The primary node updates the ledger while sending the proposal and other nodes update their ledger after receiving the COMMIT messages. These updates are called optimistic updates because they are done by assuming the proposal will be accepted. If the proposal gets rejected after some time, then the ledger will be reverted. To accept a transaction which is followed by another transaction, the previous transaction must be visible to the state.
Even though the concept of decentralized identity was introduced long before Blockchain technology, we were not successful in achieving full decentralization. Hyperledger Indy is a platform for decentralized identity management that leverages Blockchain. It promises to make decentralized identity a reality with the following features:
- Accessible provenance for trust transactions - Indy provides a universal platform for exchanging trustworthy claims, which produces a trusted provenance.
- User-controlled exchange of verifiable claims - The Indy public permissioned network is open to all. Also, it is the identity owner who gives permission for his or her identity to be validated.
- Rock-solid revocation model - Indy has a rock-solid revocation model for cases where those verifiable claims are no longer true.
- Privacy on a public ledger - “Privacy By Design” has been included to Indy’s architecture.
Here, you can search for the terms that have been used in the article.
The key players in identity management
There are four key players in identity management:
- Identity owners (the person who is represented by the identity)
- Identity providers (the person who assigns identities)
- Identity validators (the person who validates the identity of a person or the person by an identity)
- Identity users (the person who needs identities for their business/applications)
In figure 11, the ID department (identity provider) issues an ID card to a person “P” who is the identity owner. “P” uses his ID card to create an account in a bank (identity user).

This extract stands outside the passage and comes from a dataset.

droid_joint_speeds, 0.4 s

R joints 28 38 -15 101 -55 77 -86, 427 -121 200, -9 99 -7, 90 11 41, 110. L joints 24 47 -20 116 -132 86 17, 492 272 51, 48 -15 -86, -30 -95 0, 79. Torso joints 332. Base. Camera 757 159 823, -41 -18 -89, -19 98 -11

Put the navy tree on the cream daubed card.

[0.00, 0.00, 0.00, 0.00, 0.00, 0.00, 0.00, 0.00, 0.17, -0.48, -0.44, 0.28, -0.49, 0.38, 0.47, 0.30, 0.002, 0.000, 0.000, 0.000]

Figure 11: Key players in identity management
The key components of identity management
he followings are the general components of an identity management system:
- Administration and provisioning - Provides administration and provisioning services for the identities managed by the identity management infrastructure such as account management.
- Identity governance - The decision services for the identity management infrastructure itself. It includes (governing roles, permissions and identity analytics).

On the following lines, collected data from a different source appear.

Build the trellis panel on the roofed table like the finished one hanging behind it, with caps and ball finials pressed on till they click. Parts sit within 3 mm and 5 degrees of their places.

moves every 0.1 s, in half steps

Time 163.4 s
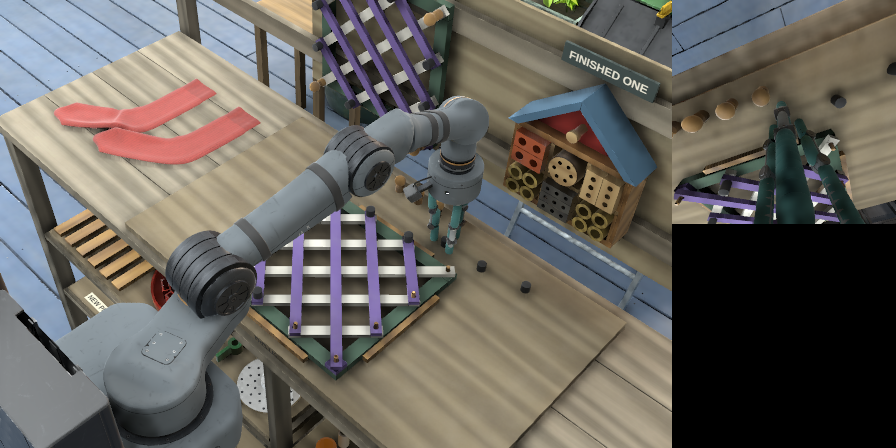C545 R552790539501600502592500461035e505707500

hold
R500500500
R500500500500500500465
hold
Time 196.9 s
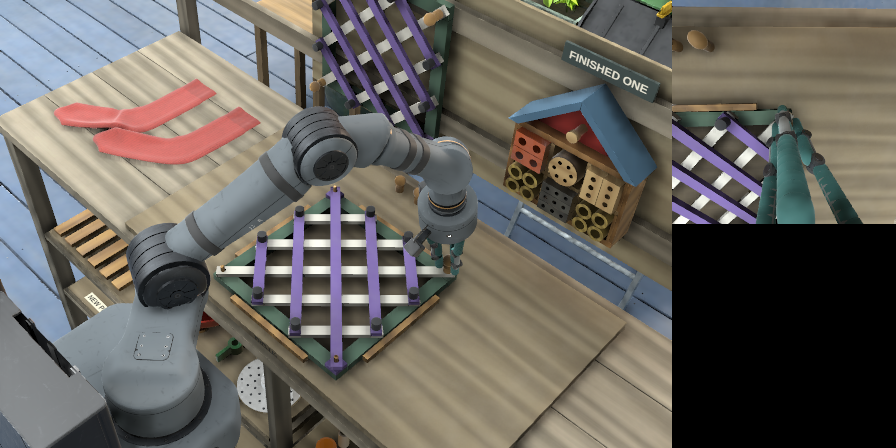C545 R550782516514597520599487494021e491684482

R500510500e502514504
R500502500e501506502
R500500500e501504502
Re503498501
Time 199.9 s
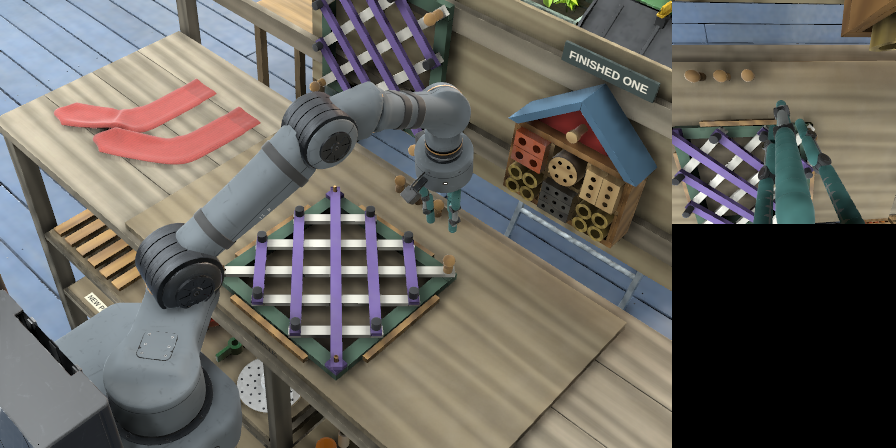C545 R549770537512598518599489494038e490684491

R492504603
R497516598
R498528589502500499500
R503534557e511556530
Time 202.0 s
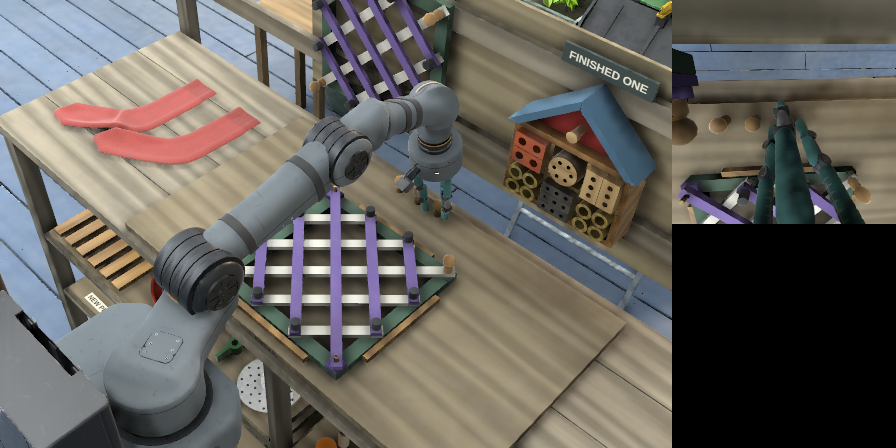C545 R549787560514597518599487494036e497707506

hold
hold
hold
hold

- Identity federation - It is an arrangement that enables a user to use the same identity in multiple places without disclosing sensitive information about the identity. It might include tasks such as single sign-on, single log-out, and session management.

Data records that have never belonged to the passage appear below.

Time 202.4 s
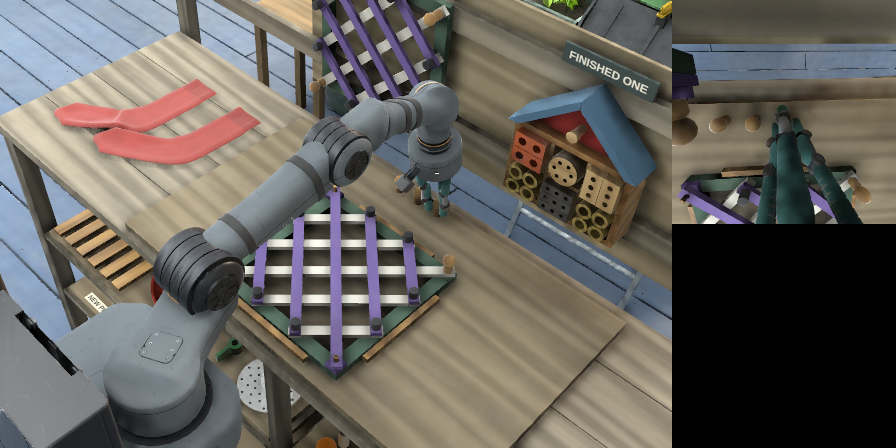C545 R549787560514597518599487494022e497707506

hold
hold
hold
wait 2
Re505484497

- Authentication - When a user accesses an application, it validates the user credentials using the services provided by the identity management infrastructure. The authentication and the associated communication to the application are accomplished with the identity policy assertion services.
- Authorization - Once authenticated, the application must also verify whether the user has sufficient privileges over resources protected by the application.